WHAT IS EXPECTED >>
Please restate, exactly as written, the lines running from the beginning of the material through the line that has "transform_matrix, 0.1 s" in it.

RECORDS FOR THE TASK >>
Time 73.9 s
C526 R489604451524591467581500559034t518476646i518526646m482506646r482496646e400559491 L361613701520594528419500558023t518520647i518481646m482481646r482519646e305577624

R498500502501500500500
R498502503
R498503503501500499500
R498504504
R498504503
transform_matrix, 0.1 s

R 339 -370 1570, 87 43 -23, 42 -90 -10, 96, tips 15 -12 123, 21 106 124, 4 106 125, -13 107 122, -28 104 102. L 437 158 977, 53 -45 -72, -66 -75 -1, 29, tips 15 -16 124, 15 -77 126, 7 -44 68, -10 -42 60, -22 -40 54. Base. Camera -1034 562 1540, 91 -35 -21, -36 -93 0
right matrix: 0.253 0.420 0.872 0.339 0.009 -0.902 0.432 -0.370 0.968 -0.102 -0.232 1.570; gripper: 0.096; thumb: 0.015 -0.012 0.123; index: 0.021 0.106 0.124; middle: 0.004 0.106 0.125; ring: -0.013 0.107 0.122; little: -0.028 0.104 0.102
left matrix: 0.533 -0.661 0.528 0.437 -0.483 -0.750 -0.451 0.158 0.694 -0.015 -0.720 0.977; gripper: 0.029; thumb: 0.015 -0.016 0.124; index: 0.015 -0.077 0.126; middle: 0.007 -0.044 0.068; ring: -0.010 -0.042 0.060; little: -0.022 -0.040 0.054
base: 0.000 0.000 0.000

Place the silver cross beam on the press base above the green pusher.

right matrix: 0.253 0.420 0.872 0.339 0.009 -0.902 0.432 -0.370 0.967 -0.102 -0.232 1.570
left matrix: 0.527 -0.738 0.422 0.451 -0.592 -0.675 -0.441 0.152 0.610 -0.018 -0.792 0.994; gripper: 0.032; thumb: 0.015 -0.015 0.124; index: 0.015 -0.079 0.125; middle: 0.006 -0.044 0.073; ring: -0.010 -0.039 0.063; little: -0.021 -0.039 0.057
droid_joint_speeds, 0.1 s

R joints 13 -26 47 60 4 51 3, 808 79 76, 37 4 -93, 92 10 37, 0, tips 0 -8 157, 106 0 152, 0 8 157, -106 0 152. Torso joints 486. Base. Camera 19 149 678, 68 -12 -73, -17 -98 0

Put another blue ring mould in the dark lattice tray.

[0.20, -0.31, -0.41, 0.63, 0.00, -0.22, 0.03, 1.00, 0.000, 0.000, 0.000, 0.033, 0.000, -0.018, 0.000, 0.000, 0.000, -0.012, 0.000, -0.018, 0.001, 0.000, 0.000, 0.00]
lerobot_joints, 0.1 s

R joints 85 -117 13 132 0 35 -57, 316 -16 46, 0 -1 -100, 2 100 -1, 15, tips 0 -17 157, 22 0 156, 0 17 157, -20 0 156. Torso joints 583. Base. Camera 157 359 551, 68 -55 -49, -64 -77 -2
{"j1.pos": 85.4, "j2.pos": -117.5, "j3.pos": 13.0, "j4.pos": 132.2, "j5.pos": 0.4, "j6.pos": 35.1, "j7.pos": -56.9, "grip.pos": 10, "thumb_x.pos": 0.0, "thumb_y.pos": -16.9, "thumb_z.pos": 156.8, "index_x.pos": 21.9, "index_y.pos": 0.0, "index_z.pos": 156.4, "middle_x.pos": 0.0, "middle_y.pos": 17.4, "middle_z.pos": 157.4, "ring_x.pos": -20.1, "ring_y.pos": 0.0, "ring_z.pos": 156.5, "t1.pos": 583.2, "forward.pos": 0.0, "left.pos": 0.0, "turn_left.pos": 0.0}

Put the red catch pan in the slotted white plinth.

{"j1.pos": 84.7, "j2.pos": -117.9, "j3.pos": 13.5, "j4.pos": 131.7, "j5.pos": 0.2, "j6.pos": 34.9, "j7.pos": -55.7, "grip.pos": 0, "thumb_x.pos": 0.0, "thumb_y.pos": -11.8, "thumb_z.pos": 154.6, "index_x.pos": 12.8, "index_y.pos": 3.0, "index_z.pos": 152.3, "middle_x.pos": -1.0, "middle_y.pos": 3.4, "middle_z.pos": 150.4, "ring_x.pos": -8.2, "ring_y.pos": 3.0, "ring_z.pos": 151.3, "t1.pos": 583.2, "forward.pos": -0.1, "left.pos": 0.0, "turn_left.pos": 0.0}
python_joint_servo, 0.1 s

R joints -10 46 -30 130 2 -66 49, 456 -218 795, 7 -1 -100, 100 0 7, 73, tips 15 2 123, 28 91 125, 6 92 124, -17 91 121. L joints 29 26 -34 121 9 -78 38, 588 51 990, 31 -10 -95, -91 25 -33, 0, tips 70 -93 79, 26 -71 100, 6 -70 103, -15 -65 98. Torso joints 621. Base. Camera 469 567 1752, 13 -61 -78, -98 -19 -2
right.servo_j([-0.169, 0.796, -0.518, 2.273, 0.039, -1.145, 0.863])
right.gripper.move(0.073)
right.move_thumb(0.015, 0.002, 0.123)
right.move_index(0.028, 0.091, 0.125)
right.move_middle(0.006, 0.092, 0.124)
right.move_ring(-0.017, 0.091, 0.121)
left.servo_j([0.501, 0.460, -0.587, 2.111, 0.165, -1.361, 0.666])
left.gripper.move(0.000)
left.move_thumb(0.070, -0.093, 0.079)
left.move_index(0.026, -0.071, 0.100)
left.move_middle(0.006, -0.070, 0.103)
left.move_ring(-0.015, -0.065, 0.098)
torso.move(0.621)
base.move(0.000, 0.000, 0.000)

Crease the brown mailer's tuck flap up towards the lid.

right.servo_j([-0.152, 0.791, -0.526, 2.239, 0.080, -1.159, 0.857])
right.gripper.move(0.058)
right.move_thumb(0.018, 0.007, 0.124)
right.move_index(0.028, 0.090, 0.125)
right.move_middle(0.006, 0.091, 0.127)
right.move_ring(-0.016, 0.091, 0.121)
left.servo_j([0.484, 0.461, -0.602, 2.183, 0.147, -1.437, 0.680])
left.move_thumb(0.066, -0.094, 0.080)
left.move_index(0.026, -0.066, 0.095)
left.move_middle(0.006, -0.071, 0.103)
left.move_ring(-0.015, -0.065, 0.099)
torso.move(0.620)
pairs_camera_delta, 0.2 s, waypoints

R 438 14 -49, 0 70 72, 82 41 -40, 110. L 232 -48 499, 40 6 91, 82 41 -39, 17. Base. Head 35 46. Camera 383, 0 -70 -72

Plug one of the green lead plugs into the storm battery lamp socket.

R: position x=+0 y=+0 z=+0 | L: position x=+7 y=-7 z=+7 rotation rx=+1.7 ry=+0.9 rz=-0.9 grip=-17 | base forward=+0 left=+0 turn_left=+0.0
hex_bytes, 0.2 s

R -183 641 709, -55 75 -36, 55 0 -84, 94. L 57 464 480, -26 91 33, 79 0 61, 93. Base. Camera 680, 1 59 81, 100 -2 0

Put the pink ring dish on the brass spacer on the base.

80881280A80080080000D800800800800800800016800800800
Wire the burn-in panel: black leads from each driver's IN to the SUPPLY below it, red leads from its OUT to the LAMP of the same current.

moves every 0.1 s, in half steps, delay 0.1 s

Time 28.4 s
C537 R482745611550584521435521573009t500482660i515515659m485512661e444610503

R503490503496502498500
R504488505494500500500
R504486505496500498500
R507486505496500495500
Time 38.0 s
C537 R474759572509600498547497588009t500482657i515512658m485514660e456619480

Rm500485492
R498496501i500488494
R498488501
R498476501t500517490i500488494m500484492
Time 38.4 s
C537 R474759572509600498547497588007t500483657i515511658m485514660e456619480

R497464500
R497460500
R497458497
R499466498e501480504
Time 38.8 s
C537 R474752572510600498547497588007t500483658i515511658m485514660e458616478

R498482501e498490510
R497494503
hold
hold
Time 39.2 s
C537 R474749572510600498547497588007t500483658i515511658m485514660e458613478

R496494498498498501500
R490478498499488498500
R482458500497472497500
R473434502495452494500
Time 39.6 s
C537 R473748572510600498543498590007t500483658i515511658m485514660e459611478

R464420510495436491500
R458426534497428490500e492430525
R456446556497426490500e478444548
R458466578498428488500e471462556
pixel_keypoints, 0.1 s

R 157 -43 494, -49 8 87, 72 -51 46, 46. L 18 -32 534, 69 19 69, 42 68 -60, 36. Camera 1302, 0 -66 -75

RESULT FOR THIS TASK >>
Time 73.9 s
C526 R489604451524591467581500559034t518476646i518526646m482506646r482496646e400559491 L361613701520594528419500558023t518520647i518481646m482481646r482519646e305577624

R498500502501500500500
R498502503
R498503503501500499500
R498504504
R498504503
transform_matrix, 0.1 s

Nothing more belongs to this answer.